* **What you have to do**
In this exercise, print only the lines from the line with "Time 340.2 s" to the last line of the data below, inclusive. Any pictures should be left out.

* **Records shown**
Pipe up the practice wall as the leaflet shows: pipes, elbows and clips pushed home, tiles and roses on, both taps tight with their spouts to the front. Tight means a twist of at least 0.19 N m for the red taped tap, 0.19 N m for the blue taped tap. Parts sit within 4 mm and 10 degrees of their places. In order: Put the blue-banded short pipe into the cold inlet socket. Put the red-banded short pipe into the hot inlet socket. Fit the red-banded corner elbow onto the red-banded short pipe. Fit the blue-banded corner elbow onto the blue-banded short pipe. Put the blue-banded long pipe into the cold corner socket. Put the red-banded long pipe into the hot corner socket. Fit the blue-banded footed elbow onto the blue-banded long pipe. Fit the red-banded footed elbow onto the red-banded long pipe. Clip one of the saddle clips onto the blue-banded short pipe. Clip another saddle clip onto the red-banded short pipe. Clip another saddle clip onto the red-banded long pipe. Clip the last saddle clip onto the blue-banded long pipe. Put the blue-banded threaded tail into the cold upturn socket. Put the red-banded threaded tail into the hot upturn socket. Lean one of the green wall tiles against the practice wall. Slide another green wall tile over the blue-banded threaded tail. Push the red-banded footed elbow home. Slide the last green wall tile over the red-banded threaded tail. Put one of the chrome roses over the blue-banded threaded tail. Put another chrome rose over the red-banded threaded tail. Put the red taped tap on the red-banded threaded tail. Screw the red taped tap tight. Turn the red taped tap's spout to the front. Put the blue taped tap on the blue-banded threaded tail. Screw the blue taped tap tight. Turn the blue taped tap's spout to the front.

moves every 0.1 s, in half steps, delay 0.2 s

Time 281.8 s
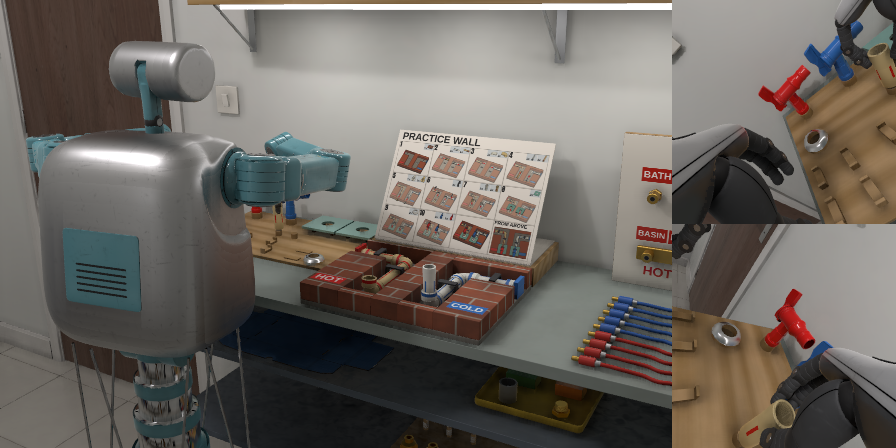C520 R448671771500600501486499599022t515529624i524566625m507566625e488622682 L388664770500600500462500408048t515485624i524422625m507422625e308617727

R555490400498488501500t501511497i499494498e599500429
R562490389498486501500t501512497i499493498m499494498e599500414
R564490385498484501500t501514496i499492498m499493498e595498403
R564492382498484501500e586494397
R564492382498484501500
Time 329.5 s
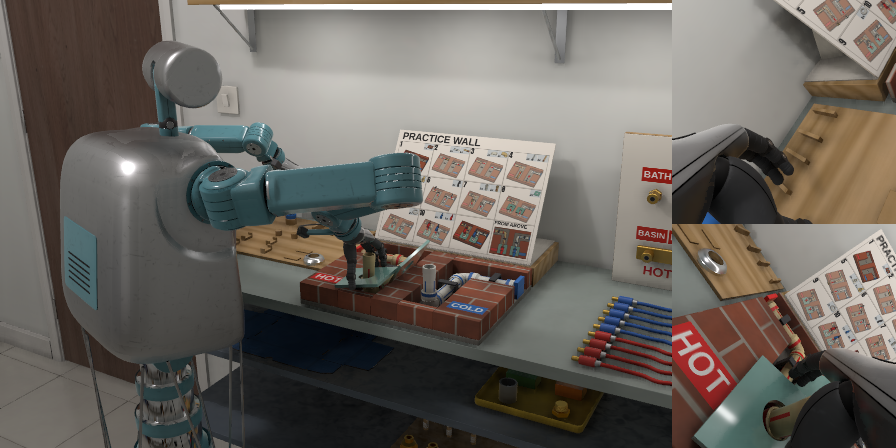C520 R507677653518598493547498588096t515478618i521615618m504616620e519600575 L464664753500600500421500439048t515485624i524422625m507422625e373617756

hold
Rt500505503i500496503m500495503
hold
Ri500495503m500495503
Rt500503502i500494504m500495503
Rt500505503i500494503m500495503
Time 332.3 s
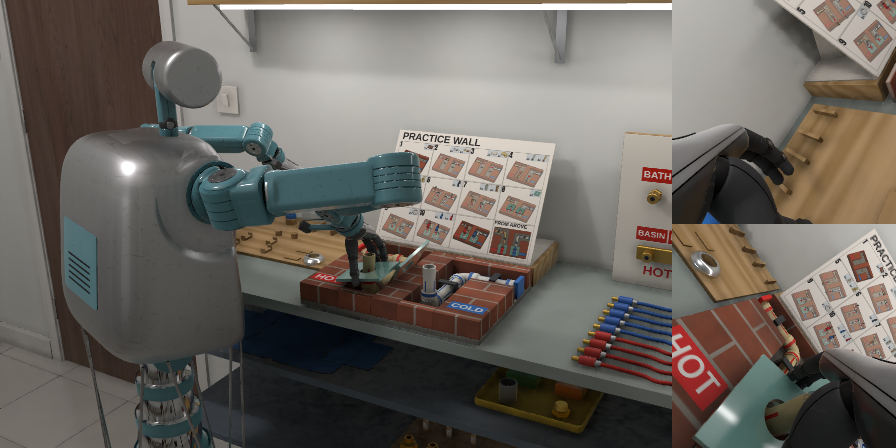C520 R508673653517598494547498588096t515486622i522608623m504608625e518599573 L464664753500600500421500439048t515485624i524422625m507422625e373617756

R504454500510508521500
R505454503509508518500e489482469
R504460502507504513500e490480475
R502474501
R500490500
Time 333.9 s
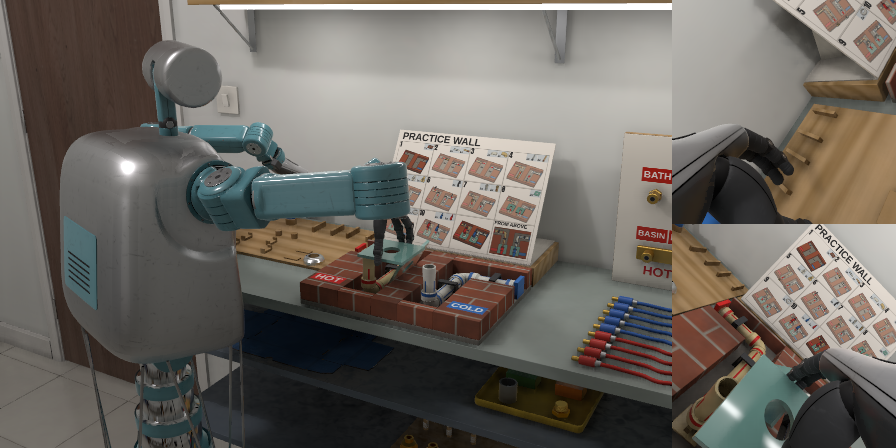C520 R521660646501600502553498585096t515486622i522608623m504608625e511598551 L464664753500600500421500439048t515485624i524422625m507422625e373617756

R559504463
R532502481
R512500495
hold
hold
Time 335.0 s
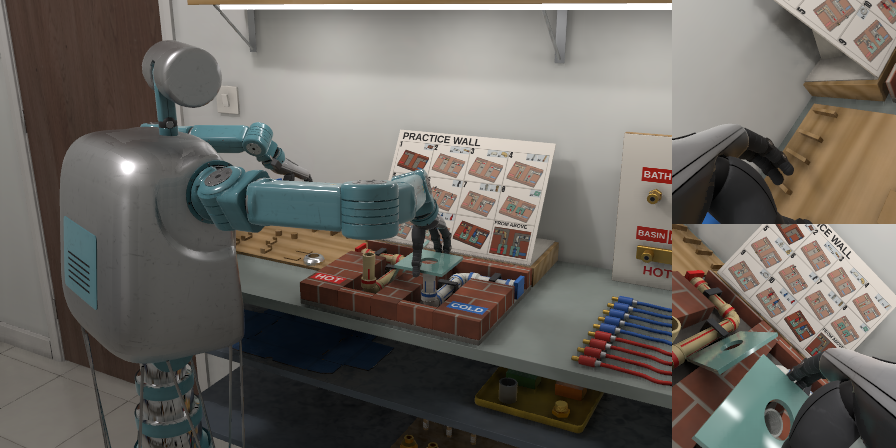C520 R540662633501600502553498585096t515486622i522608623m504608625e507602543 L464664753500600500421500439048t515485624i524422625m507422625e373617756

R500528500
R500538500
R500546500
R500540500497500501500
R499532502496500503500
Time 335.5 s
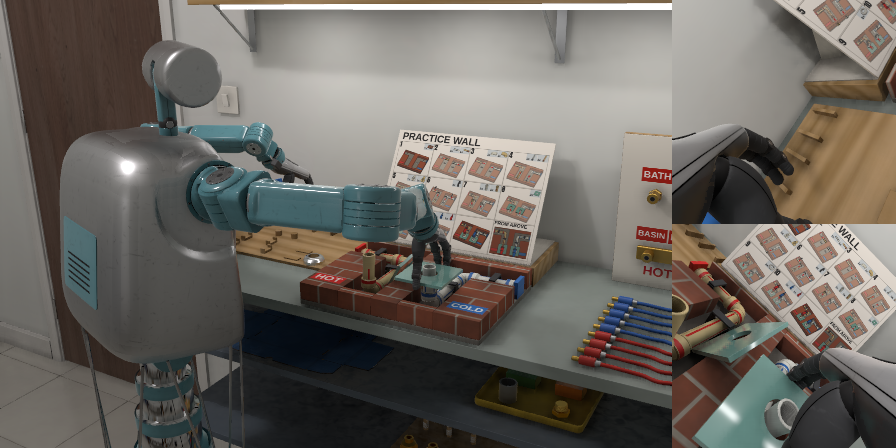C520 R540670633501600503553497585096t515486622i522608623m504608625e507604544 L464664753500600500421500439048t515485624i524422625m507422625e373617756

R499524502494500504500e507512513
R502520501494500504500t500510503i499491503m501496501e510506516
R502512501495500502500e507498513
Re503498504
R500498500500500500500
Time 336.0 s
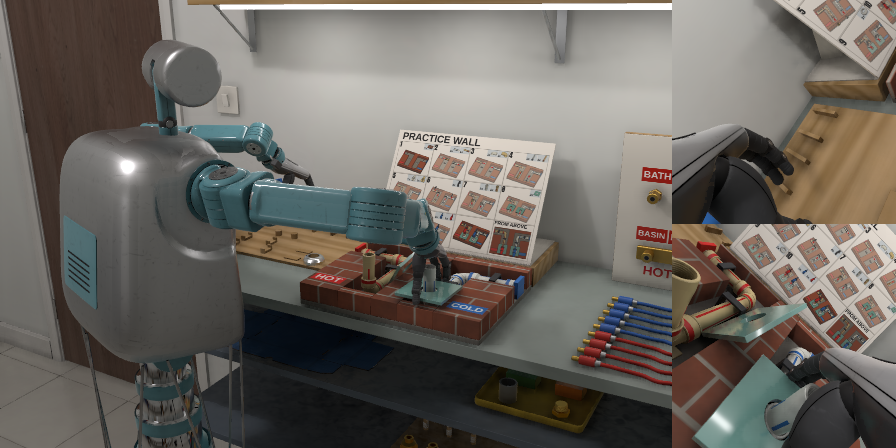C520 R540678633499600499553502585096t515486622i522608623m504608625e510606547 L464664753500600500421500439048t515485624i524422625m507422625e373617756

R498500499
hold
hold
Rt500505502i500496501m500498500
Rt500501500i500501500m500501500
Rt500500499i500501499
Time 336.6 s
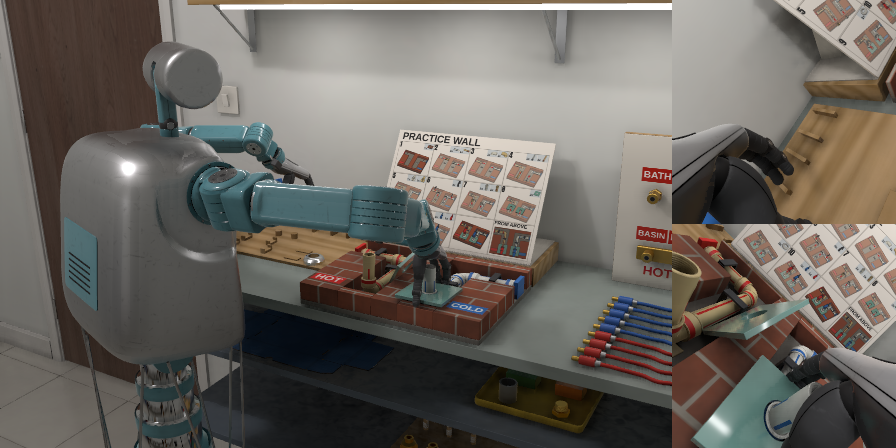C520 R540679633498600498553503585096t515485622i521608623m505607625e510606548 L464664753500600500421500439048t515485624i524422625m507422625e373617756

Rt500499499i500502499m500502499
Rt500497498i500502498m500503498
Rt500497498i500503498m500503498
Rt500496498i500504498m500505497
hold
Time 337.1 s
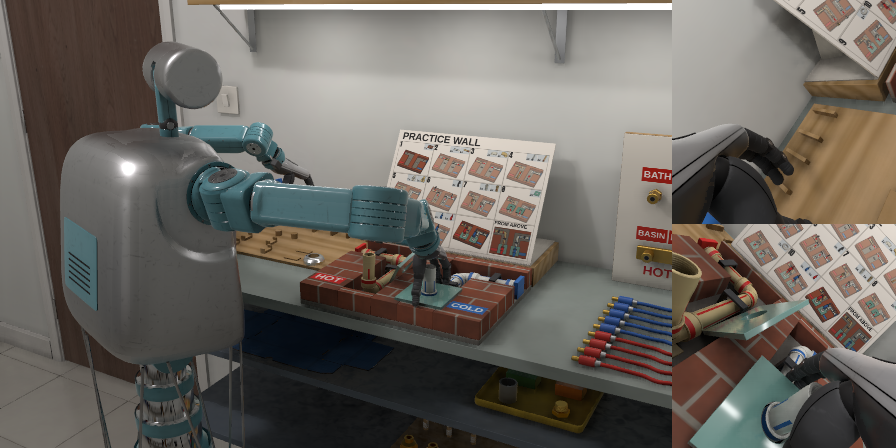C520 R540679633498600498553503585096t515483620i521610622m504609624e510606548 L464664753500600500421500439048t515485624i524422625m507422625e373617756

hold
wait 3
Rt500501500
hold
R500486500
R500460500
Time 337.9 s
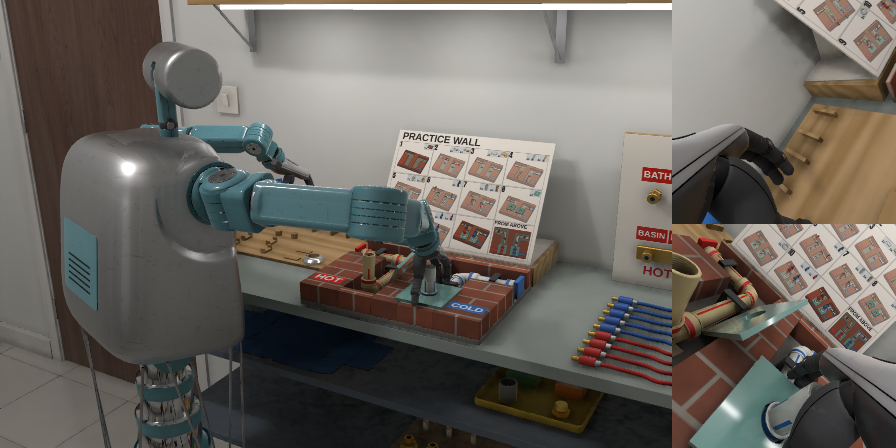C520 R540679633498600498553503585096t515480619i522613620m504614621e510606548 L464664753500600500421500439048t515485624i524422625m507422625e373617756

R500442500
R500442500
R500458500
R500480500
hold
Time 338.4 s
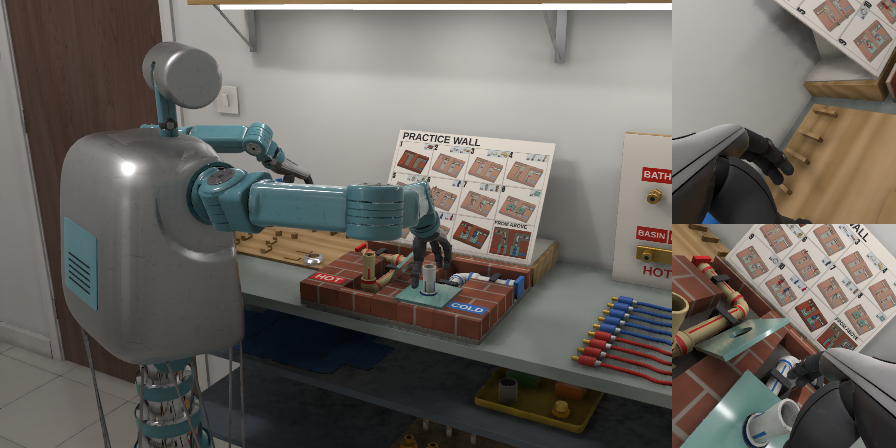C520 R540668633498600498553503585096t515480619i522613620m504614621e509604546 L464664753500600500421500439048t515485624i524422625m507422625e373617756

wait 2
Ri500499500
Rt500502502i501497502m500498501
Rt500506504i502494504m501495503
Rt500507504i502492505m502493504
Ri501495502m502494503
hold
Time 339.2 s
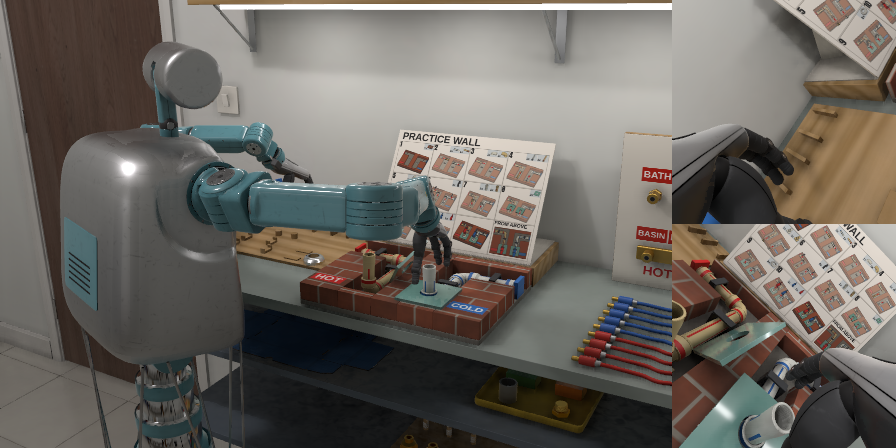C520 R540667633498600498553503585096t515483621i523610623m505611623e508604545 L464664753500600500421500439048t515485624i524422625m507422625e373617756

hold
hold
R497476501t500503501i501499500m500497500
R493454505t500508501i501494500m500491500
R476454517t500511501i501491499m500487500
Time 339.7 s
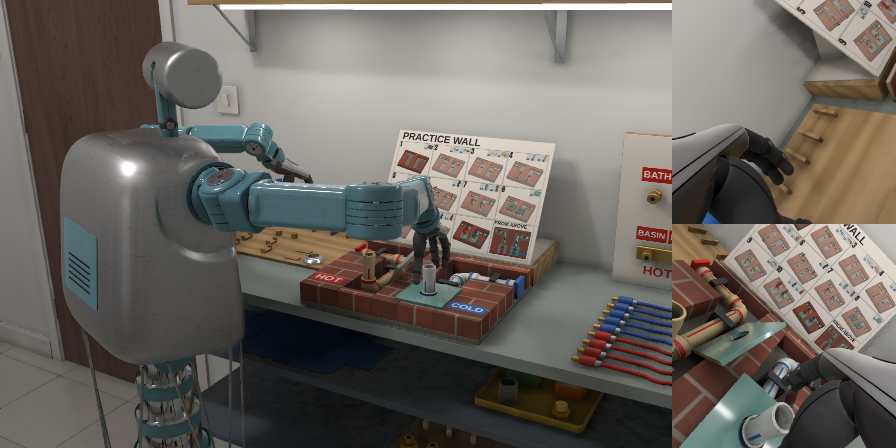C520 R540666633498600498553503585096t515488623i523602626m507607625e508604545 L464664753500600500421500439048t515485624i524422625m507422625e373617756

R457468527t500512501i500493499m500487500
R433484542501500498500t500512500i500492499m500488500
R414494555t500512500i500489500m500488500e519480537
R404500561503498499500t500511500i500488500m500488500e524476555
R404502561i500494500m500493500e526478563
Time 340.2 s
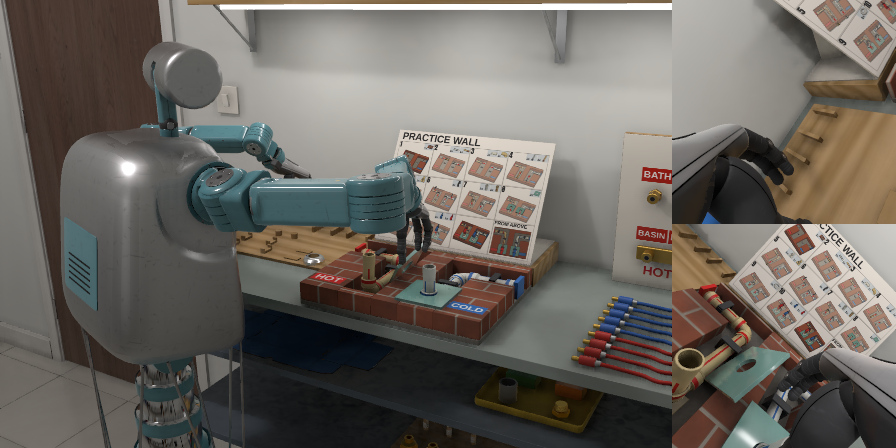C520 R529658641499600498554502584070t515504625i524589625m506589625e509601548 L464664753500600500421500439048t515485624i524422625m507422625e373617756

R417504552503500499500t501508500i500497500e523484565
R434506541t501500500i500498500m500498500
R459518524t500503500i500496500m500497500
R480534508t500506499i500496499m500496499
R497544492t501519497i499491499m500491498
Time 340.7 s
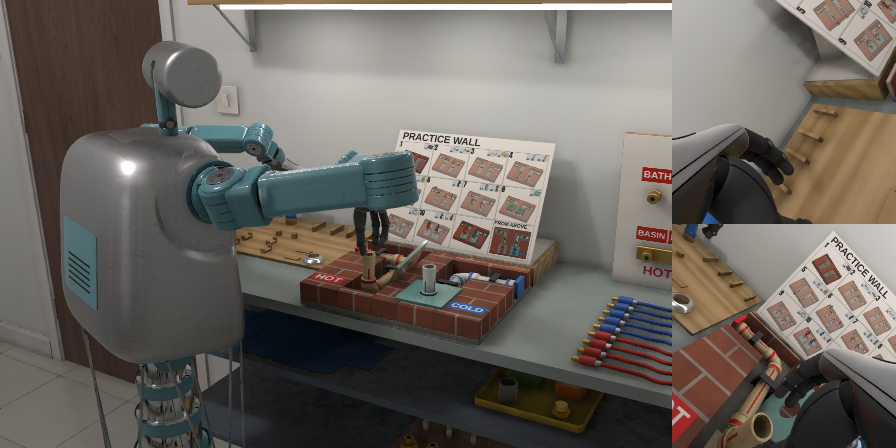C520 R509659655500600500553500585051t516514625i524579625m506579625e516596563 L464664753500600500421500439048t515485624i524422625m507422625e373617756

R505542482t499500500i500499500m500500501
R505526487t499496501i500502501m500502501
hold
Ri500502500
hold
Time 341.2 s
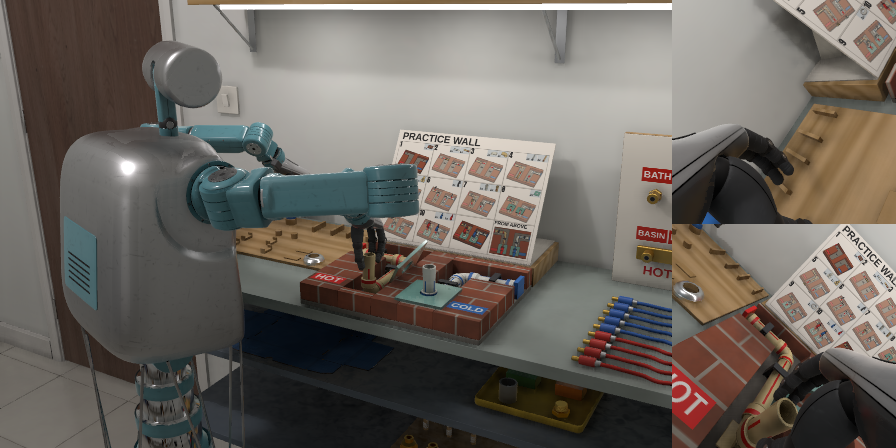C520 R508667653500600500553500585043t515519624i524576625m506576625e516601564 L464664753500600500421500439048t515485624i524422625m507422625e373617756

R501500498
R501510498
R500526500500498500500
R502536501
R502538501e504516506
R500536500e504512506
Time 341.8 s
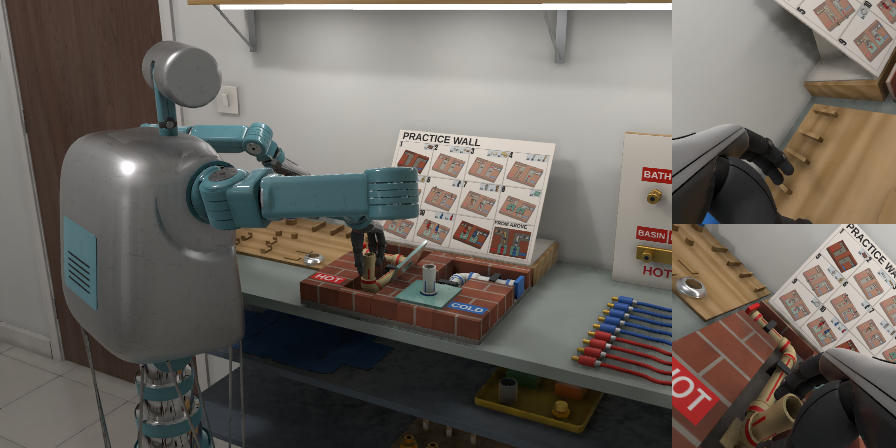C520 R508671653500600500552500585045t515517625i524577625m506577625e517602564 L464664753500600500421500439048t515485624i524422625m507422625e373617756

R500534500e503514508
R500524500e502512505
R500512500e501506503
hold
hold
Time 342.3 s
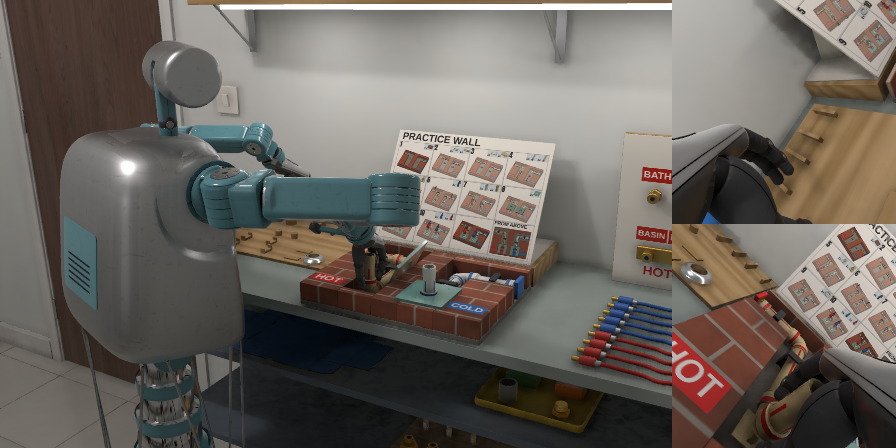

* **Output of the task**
Time 340.2 s
C520 R529658641499600498554502584070t515504625i524589625m506589625e509601548 L464664753500600500421500439048t515485624i524422625m507422625e373617756

R417504552503500499500t501508500i500497500e523484565
R434506541t501500500i500498500m500498500
R459518524t500503500i500496500m500497500
R480534508t500506499i500496499m500496499
R497544492t501519497i499491499m500491498
Time 340.7 s
C520 R509659655500600500553500585051t516514625i524579625m506579625e516596563 L464664753500600500421500439048t515485624i524422625m507422625e373617756

R505542482t499500500i500499500m500500501
R505526487t499496501i500502501m500502501
hold
Ri500502500
hold
Time 341.2 s
C520 R508667653500600500553500585043t515519624i524576625m506576625e516601564 L464664753500600500421500439048t515485624i524422625m507422625e373617756

R501500498
R501510498
R500526500500498500500
R502536501
R502538501e504516506
R500536500e504512506
Time 341.8 s
C520 R508671653500600500552500585045t515517625i524577625m506577625e517602564 L464664753500600500421500439048t515485624i524422625m507422625e373617756

R500534500e503514508
R500524500e502512505
R500512500e501506503
hold
hold
Time 342.3 s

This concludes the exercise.